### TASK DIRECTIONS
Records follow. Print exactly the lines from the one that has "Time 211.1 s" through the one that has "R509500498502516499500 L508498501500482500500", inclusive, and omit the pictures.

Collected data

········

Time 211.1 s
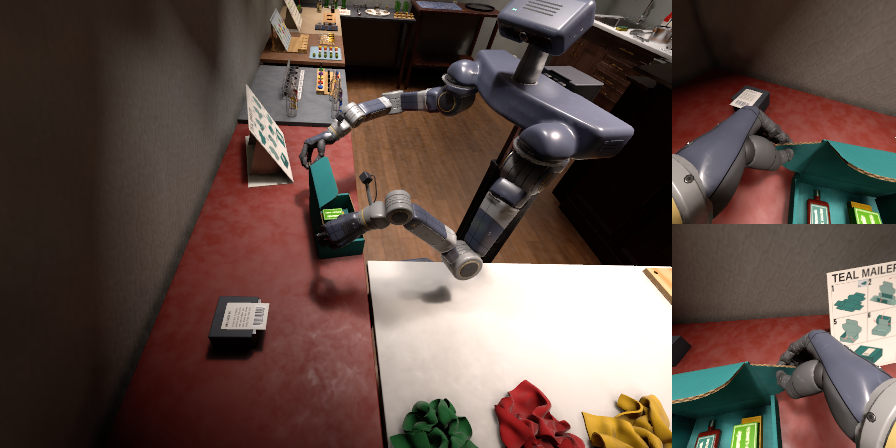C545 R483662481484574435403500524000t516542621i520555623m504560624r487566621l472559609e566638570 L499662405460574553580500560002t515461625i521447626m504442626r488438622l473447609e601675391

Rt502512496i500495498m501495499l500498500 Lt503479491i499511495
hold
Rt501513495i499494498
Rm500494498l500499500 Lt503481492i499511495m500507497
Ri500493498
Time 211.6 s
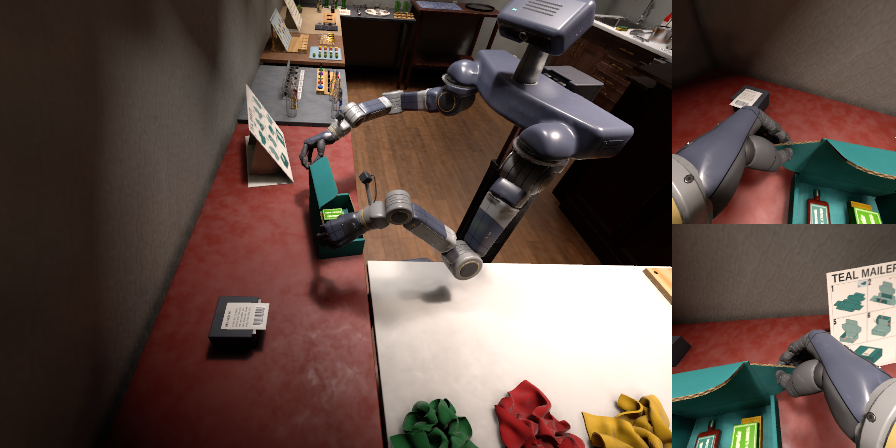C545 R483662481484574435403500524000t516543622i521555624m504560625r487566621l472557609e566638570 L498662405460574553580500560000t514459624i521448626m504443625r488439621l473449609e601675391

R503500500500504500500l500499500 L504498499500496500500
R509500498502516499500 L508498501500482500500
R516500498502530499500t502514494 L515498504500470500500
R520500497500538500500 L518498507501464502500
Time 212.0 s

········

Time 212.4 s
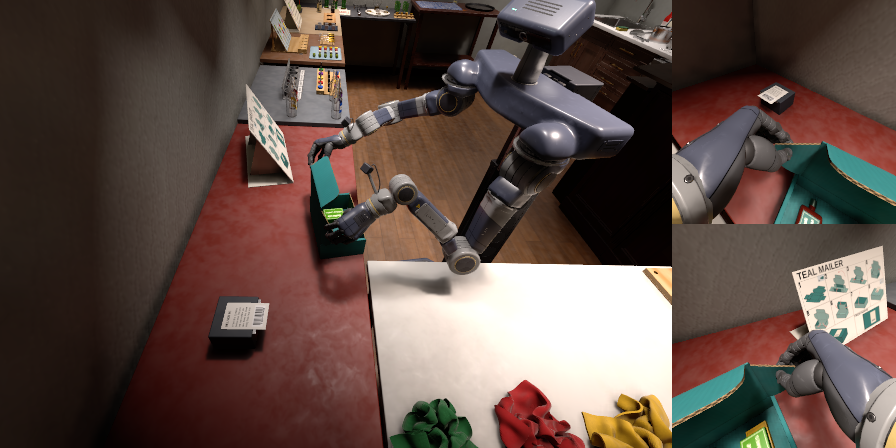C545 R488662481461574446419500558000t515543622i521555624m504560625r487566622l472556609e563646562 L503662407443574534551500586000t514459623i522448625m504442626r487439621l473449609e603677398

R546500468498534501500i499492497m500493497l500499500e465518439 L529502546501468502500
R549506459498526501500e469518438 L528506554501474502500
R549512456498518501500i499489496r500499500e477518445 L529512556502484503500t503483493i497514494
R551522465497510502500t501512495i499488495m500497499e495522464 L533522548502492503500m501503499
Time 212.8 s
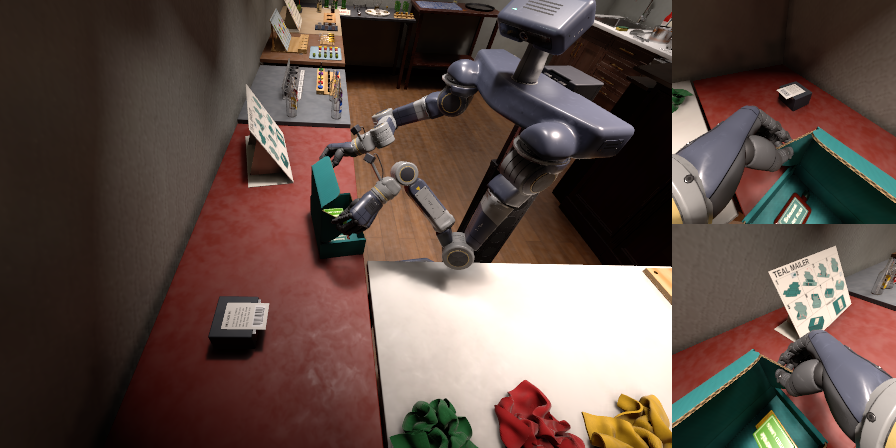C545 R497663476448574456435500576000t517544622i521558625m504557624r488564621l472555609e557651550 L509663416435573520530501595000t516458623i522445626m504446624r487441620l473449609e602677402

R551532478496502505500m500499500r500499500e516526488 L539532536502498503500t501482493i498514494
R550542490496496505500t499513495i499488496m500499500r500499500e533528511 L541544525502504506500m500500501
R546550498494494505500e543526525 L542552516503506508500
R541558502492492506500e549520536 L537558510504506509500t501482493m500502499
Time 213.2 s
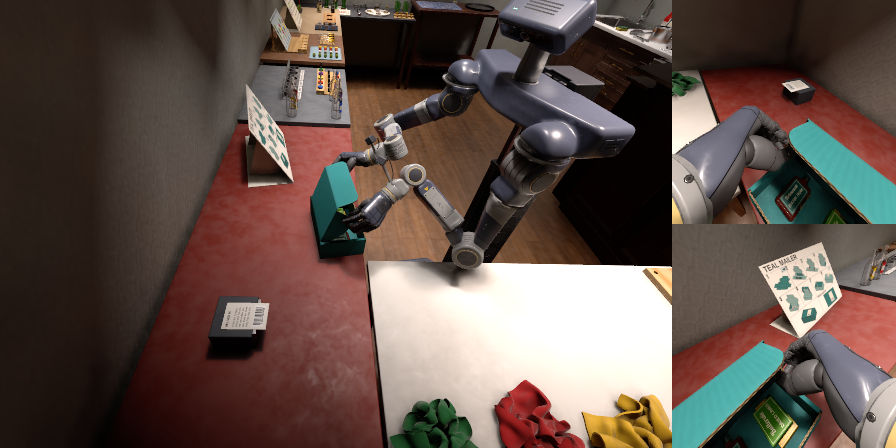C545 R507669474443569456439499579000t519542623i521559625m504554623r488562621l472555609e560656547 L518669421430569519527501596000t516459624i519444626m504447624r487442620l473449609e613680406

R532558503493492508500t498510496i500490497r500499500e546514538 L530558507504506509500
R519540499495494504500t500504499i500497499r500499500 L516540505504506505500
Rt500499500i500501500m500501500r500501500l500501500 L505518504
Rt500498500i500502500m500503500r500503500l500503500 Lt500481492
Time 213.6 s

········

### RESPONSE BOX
Time 211.1 s
C545 R483662481484574435403500524000t516542621i520555623m504560624r487566621l472559609e566638570 L499662405460574553580500560002t515461625i521447626m504442626r488438622l473447609e601675391

Rt502512496i500495498m501495499l500498500 Lt503479491i499511495
hold
Rt501513495i499494498
Rm500494498l500499500 Lt503481492i499511495m500507497
Ri500493498
Time 211.6 s
C545 R483662481484574435403500524000t516543622i521555624m504560625r487566621l472557609e566638570 L498662405460574553580500560000t514459624i521448626m504443625r488439621l473449609e601675391

R503500500500504500500l500499500 L504498499500496500500
R509500498502516499500 L508498501500482500500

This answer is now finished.